Playwright介绍

Playwright,微软旗下的开源自动化测试框架

来自知乎用户

Playwright是一个强大的Python库,仅用一个API即可自动执行Chromium、Firefox、WebKit等主流浏览器自动化操作,并同时支持以无头模式、有头模式运行。
Playwright提供的自动化技术是绿色的、功能强大、可靠且快速,支持Linux、Mac以及Windows操作系统。

官方标语:

Playwright enables reliable end-to-end testing for modern web apps.
Any browser • Any platform • One API

在这次简短上手后立马转用此库,非常的强大好用

安装

pip install playwright

安装完毕后,安装浏览器环境:
python -m playwright install

即可开始使用

方便的录制功能

安装完毕后,使用以下指令即可启动浏览器录制,会自动生成对应代码
python -m playwright codegen

python -m playwright codegen --help
Usage: index codegen [options] [url]

open page and generate code for user actions

Options:
-o, --output <file name> saves the generated script to a file
--target <language> language to use, one of javascript, python, python-async, csharp (default: "python")
-h, --help display help for command

Examples:

$ codegen
$ codegen --target=python
$ -b webkit codegen https://example.com

使用

起因

事情起因朋友需要爬取前程无忧招聘网站下全国主播的招聘信息,第一想到的是API爬取,结果在尝试逆向加密参数type__1458时,遇到大量混淆,无力破解,遂放弃并打算使用自动化测试框架抓取网页源码后使用BS4解析方式来曲线救国

计划

因为总共有200页,每页50条,这里计划Playwright爬取每页代码,然后存入MongoDB数据库,等待后续Beautifulsoup4解析(防止解析代码出问题需要重新多次获取网页导致反爬,减少被反爬次数),解析后的结果需要汇总成一张EXCEL表格,因此同理将解析结果存入数据库待提取汇总。
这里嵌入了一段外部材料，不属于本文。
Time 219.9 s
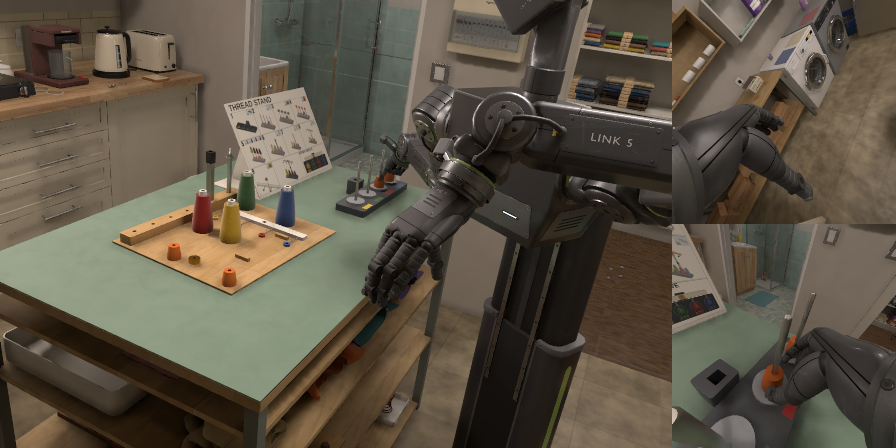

所以全程便是:

  • Playwright爬取网页-源码并存入数据库
  • Beautifulsoup4解析网页,将结果格式化并存入数据库
  • 从数据库提取格式化后的结果,汇总进一张EXCEL表格

爬取网页

由于工具新出,网上教程较少,这里使用录制功能先观察观察:

python -m playwright codegen --target python -o 'get_page.py' -b chromium https://search.51job.com/list/000000,000000,0000,00,9,99,%E4%B8%BB%E6%92%AD,2,1.html

根据需求和观察生成结果后,最终代码如下:

# get_page.py
import time
from playwright.sync_api import Playwright, sync_playwright
from db import MongoFunc

# 用于判断页面是否正常获取
# 如果被反爬则为False,用于触发阻塞
IS_PAGE_NORMAL = True

def run(playwright: Playwright) -> None:
global IS_PAGE_NORMAL
global NOW_PAGE

mongodb = MongoFunc()

# 这里为指定不同的浏览器,这里使用的是firefox
# browser = playwright.chromium.launch(headless=False)
browser = playwright.firefox.launch(headless=False)
context = browser.new_context()
page = context.new_page()
while True:
next_page_index = mongodb.get_next_index()
if next_page_index == 0:
# 已经全部获取完毕
break
next_page_url = f"https://search.51job.com/list/000000,000000,0000,00,9,99,%25E4%25B8%25BB%25E6%2592%25AD,2,{next_page_index}.html?lang=c"
# 跳转指定URL地址
page.goto(next_page_url)
#page.get_by_role("listitem").filter(has_text=str(NOW_PAGE)).locator("a").click()
# 等待页面渲染完毕
page.wait_for_load_state('networkidle')
if '滑动验证页面' in page.content():
# 触发反爬
IS_PAGE_NORMAL = False
input('WAIT TO PASS')
page.wait_for_load_state('networkidle')

mongodb.insert_html(page.content(),next_page_index)
time.sleep(3)

# ---------------------
context.close()
browser.close()


if __name__ == '__main__':
with sync_playwright() as playwright:
run(playwright)

数据库:

import pymongo.errors
from pymongo import MongoClient


class MongoFunc:
def __init__(self, max_pages=200):
self.client = MongoClient(host='127.0.0.1', port=27018)
self.db = self.client['51job']
# FOR HTML INSERT
self.statuc_c = self.db['pages_load_status']
self.html_c = self.db['pages']

# FOR JSON MAKER
self.json_stats_c = self.db['data_status']
self.json_c = self.db['data']

self.INIT_MAX_PAGES = max_pages
self.__check_init()

def __check_init(self):
now_pages_status = self.statuc_c.find_one()
if not now_pages_status['unloaded'] and not now_pages_status['loaded']:
self.statuc_c.update_one(now_pages_status, {'$set': {'unloaded': [i for i in range(1, 201)]}})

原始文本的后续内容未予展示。